In a meta-analysis of atypical antipsychotics in the treatment of acute bipolar depression, quetiapine (random effects estimate −5.63, 95 % CI −7.05 to −4.21) and olanzapine–fluoxetine in combination (OFC) (random effects estimate −3.10, 95 % CI −5.18 to −1.02) were superior to placebo. A systematic review of randomized, controlled treatment trials showed that OFC and quetiapine monotherapy were the most effective interventions for acute bipolar depression. 64 In newer treatment guidelines, quetiapine monotherapy has become the first-line recommendation for the treatment of bipolar depression. 68 Both olanzapine and quetiapine cause significant weight gain and dyslipidemia in many patients, and these adverse effects associated with atypical antipsychotics should be considered in treatment selection.

Antidepressant Agents

No antidepressant agents (including selective serotonin reuptake inhibitors [SSRIs]) have monotherapy FDA indications for the treatment of bipolar depression, and their use in bipolar disorder remains controversial. A meta-analysis 69 of fifteen studies showed that antidepressant medications lacked efficacy in the acute treatment of bipolar depression. However, a different meta-analysis 70 and subsequent clinical trial 71 suggest that antidepressants may have a role in the maintenance treatment of stabilized patients with bipolar disorder. In a trial without a placebo comparison, 60 patients already receiving a mood stabilizing medication who experienced a depressive episode experienced a significant reduction in depressive symptoms after receiving paroxetine or venlafaxine, although four patients in the venlafaxine group and one in the paroxetine group experienced mania or hypomania. 72 Investigators are continuing to study the role of antidepressant medications in bipolar depression. 73

The STEP-BD study was a large, federally funded multisite comparative effectiveness study of the treatment of bipolar depression.

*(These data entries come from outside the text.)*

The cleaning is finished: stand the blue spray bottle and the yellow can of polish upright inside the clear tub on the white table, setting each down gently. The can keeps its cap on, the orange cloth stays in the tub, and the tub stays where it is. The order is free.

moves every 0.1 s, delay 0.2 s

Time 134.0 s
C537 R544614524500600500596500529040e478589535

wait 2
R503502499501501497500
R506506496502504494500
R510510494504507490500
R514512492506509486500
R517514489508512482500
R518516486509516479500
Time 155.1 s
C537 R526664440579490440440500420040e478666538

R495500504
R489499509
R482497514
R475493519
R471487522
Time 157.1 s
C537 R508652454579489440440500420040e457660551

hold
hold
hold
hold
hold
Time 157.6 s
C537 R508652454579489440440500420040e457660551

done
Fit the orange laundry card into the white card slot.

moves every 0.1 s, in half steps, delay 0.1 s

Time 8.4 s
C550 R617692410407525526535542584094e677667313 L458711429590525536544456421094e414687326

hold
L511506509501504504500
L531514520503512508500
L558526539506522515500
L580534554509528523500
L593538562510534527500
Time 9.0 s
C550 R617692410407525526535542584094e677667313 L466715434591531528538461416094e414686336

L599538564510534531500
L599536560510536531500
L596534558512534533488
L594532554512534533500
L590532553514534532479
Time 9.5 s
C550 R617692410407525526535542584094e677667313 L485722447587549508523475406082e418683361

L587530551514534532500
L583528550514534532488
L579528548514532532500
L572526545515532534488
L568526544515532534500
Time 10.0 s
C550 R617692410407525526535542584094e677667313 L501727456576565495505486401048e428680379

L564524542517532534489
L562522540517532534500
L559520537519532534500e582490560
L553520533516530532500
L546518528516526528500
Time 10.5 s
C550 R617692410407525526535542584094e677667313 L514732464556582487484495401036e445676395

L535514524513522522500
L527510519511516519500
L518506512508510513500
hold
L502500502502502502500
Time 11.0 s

In patients with bipolar disorder treated with a mood stabilizer, there was no effect from adjunctive antidepressant treatment; only 27.3 % of patients randomized to treatment with a mood stabilizer plus placebo and 23.5 % randomized to mood stabilizer plus antidepressant (p = 0.40) recovered from the depressive episode. 74 Treatment-emergent affective switches 74 (e.g. into hypomania or mania), did not differ between treatment groups (10.1 % for the antidepressant group and 10.7 % for the placebo group, p = 0.84), though antidepressant treatment was associated with increased severity of manic symptoms at 3-month follow-up in patients with concurrent manic symptoms at baseline measurement during the depressive episode. 75 A systematic review 76 of anti-depressant associated mood-switching found that 13.8 % of patients with bipolar disorder exposed to antidepressant monotherapy developed elevated mood, hypomania or mania, with tricyclic antidepressants conferring the greatest risk.

There was no increase in suicidal behavior associated with antidepressant treatment of bipolar depression in the STEP-BD study. 77 In a review, McElroy et al. 78 found that patients with unrecognized bipolar disorder who received antidepressant monotherapy, but not antidepressant therapy plus a mood stabilizer, might have increased risk of experiencing suicidal ideation.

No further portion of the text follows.